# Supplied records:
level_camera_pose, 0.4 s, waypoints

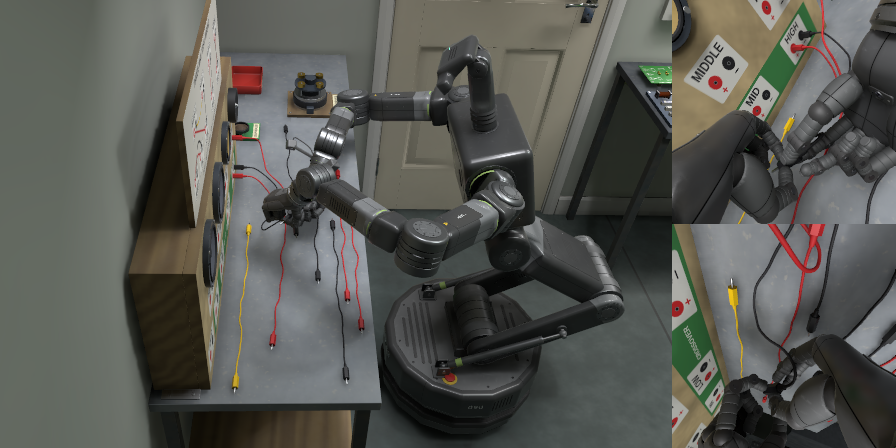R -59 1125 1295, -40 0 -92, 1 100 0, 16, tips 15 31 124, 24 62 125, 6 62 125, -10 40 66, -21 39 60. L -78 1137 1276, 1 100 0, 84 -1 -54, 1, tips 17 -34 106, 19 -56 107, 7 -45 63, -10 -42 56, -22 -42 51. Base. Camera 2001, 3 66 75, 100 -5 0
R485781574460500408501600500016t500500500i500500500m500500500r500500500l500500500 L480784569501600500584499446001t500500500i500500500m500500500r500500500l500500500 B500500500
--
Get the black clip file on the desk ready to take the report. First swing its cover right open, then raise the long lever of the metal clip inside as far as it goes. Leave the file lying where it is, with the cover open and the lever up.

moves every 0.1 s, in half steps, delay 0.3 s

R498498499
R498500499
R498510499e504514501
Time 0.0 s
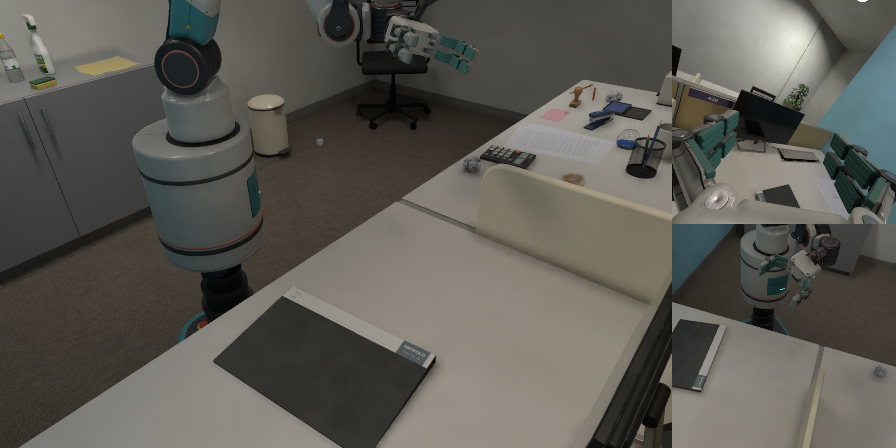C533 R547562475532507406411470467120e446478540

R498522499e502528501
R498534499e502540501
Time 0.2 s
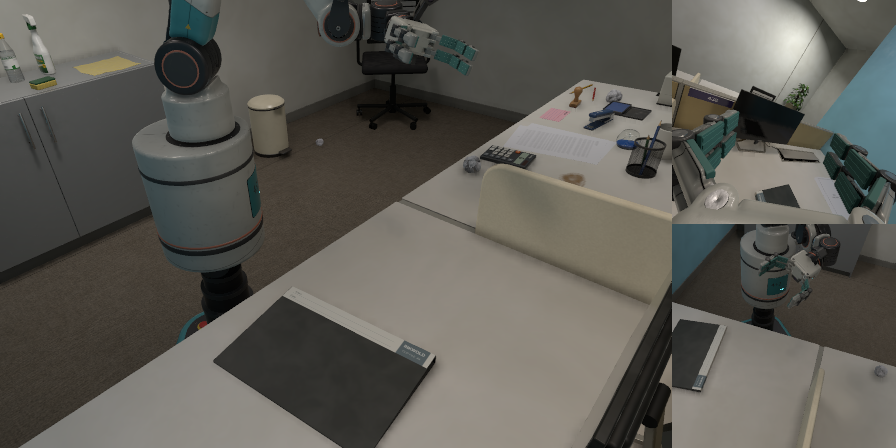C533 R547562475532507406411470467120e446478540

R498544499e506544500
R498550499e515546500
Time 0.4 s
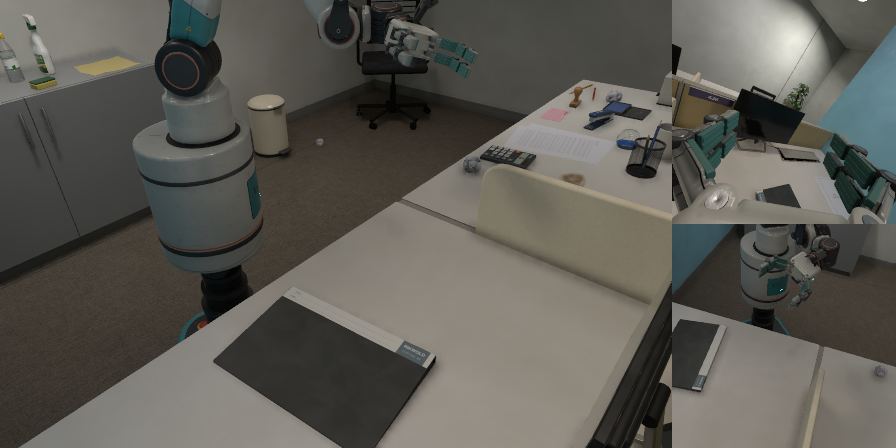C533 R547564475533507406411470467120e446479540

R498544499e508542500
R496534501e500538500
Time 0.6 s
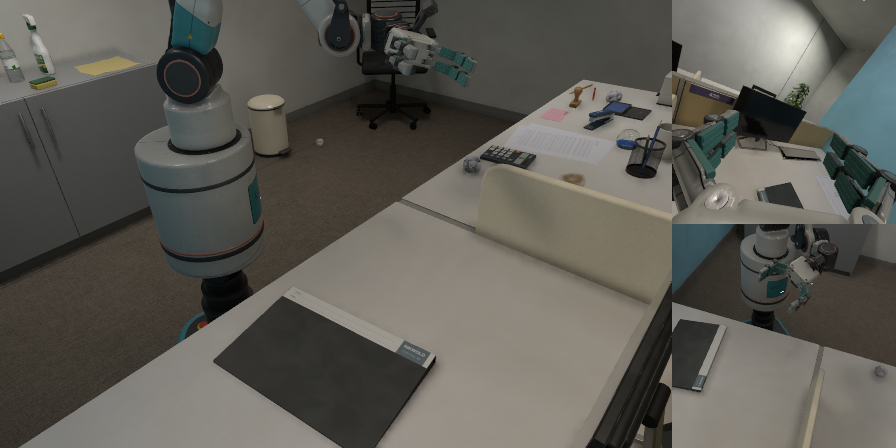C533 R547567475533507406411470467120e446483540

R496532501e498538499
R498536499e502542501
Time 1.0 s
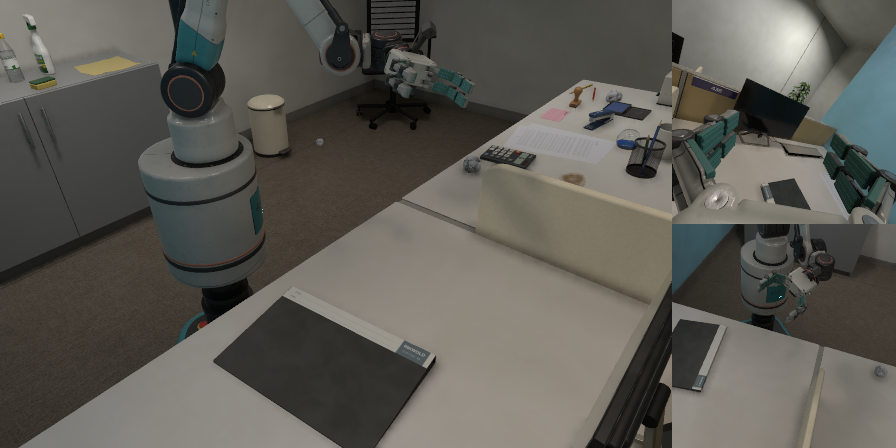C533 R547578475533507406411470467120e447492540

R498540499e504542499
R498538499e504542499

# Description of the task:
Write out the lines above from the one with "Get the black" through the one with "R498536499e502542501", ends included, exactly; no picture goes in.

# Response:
Get the black clip file on the desk ready to take the report. First swing its cover right open, then raise the long lever of the metal clip inside as far as it goes. Leave the file lying where it is, with the cover open and the lever up.

moves every 0.1 s, in half steps, delay 0.3 s

R498498499
R498500499
R498510499e504514501
Time 0.0 s
C533 R547562475532507406411470467120e446478540

R498522499e502528501
R498534499e502540501
Time 0.2 s
C533 R547562475532507406411470467120e446478540

R498544499e506544500
R498550499e515546500
Time 0.4 s
C533 R547564475533507406411470467120e446479540

R498544499e508542500
R496534501e500538500
Time 0.6 s
C533 R547567475533507406411470467120e446483540

R496532501e498538499
R498536499e502542501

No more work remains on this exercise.